Palmier (symbole)
ATTENTION : texte généré à l’aide de l’IA
Allan Arsmann rappelle dans ses ouvrages tout d'abord que le palmier était un des symboles de la déesse Ishtar.
Il évoque également les représentations de palmiers ornant le premier temple de Jérusalem.
• Tabou en Égypte antique : Arsmann, citant Plutarque, un prêtre d'Apollon, indique que parmi les nombreuses règles morales et tabous ancestraux qui régissaient la vie quotidienne des Égyptiens de l'Antiquité, il y avait l'interdiction de planter un palmier. Cette interdiction suggère une association particulière, possiblement négative ou rituellement restreinte, avec cet arbre dans la culture égyptienne.

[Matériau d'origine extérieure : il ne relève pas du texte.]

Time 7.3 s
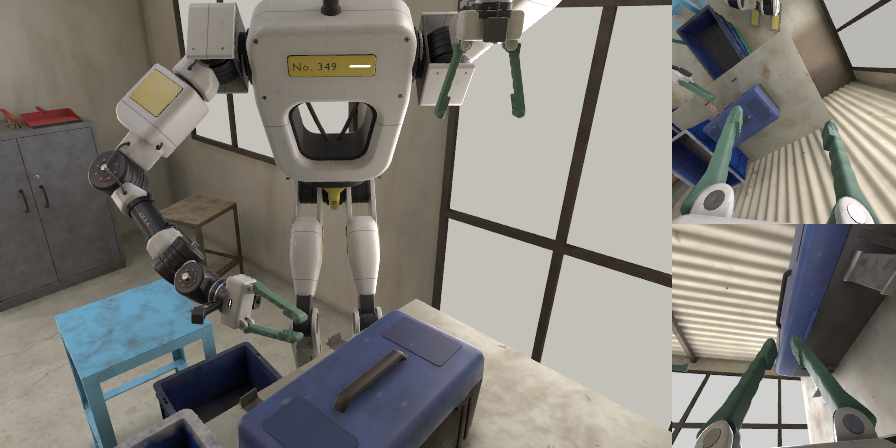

• Évolution du symbole du fruit : Dans le contexte de l'évolution des symboles du fruit défendu, Arsmann note que, chez les Sumériens, cette faute et cette consommation secrète ont d'abord été évoquées comme la consommation d'une plante de vie, puis ont évolué vers des symboles axés autour du palmier et du figuier, pour finalement se focaliser sur la symbolique de la pomme. Cela indique que le palmier a pu jouer un rôle, même transitoire, dans la symbolique du "fruit" ou de la "plante" dans certaines traditions anciennes.
En somme, les sources n'offrent pas une explication approfondie de la symbolique positive du palmier selon Allan Arsmann, mais elles soulignent l'existence d'un tabou égyptien contre sa plantation et une mention de son rôle dans l'évolution du symbolisme du fruit dans la pensée sumérienne.